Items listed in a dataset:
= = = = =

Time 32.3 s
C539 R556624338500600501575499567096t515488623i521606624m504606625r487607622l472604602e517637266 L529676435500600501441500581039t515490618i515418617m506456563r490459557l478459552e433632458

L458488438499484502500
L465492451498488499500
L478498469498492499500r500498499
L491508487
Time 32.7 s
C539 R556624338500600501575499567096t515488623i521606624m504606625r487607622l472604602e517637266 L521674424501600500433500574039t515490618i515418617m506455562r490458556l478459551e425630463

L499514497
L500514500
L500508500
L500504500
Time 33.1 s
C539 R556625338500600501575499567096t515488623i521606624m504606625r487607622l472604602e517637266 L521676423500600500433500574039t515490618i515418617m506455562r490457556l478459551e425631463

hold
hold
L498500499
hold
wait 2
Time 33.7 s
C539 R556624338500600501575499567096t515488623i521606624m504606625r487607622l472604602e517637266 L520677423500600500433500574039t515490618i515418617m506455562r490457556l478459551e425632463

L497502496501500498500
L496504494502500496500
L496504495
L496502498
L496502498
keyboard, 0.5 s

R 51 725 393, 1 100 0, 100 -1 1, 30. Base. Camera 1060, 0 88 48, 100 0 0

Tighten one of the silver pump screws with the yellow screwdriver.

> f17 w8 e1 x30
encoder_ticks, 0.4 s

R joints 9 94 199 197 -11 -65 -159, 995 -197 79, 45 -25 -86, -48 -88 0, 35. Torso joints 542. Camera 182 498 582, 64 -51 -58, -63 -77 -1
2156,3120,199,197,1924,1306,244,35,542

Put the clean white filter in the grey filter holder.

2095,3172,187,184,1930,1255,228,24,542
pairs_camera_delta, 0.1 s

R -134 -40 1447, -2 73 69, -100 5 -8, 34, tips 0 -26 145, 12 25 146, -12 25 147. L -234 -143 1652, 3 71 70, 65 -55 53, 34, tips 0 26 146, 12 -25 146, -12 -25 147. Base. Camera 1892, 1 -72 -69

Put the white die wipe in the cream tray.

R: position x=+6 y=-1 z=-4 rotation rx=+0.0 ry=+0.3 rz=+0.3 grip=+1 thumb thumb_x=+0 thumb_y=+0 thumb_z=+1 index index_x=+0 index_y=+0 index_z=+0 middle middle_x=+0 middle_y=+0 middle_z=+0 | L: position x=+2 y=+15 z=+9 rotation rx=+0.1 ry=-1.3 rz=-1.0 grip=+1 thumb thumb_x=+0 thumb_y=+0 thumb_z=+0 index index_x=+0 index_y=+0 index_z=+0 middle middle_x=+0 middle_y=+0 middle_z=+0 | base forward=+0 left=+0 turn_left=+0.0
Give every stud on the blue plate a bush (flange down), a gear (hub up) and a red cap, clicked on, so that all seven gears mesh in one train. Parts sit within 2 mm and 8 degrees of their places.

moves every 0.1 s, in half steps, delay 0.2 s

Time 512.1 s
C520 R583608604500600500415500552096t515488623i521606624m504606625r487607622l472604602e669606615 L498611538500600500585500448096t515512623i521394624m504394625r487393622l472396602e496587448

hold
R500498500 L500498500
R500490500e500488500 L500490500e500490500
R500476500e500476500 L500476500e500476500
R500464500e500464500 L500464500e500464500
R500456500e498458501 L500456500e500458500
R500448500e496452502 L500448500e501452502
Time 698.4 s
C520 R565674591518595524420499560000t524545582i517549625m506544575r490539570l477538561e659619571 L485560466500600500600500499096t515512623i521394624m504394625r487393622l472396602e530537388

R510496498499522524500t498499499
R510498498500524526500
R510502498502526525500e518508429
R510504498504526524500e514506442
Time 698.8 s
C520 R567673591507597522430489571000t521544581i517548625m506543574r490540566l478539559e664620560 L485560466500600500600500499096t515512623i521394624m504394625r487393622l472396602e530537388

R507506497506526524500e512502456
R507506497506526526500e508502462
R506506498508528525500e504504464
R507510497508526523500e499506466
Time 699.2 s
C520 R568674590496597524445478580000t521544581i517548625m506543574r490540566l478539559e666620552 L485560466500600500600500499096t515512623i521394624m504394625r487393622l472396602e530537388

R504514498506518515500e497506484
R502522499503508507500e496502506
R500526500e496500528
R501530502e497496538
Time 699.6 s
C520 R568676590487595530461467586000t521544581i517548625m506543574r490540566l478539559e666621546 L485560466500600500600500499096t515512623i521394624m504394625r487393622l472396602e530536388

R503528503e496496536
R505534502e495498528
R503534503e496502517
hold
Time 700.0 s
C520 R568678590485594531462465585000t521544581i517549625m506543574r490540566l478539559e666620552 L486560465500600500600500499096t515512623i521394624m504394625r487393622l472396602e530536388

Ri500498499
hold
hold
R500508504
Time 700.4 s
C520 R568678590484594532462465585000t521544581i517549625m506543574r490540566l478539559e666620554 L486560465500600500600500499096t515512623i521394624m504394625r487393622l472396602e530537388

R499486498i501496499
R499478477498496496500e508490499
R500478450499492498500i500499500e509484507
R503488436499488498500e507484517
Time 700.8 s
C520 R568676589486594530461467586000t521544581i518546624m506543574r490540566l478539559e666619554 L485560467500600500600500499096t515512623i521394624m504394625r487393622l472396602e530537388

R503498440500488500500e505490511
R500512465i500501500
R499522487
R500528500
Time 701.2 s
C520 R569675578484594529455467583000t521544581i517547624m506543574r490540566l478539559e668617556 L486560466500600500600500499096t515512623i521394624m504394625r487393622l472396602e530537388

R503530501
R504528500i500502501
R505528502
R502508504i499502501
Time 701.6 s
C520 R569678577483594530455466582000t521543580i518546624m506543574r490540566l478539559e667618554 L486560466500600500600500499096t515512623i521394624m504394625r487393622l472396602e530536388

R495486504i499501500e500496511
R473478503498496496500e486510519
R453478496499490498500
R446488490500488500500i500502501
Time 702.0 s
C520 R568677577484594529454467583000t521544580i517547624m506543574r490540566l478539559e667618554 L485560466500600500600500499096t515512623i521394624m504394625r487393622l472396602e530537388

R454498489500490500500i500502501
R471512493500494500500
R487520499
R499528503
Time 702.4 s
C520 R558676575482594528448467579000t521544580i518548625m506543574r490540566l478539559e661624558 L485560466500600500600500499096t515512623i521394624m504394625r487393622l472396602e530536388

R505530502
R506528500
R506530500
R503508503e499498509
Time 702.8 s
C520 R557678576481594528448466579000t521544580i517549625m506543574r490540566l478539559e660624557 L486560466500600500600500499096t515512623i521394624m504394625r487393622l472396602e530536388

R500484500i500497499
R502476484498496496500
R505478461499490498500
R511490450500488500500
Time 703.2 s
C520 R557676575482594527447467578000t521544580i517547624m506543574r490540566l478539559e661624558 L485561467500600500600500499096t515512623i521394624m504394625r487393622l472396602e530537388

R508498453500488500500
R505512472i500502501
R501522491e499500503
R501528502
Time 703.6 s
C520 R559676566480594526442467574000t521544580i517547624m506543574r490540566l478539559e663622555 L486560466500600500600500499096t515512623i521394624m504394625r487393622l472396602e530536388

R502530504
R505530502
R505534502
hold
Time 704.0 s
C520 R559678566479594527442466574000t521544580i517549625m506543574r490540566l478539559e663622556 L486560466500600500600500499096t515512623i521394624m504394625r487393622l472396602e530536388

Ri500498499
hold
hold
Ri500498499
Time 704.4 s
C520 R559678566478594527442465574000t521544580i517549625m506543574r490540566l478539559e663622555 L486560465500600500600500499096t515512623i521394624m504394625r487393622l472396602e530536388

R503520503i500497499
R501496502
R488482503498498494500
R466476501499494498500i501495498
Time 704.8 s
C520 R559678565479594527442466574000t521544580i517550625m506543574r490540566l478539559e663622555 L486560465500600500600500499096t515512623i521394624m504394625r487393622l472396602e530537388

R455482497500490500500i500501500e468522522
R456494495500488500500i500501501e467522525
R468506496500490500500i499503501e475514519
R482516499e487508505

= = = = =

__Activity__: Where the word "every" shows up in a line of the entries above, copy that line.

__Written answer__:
Give every stud on the blue plate a bush (flange down), a gear (hub up) and a red cap, clicked on, so that all seven gears mesh in one train. Parts sit within 2 mm and 8 degrees of their places.
moves every 0.1 s, in half steps, delay 0.2 s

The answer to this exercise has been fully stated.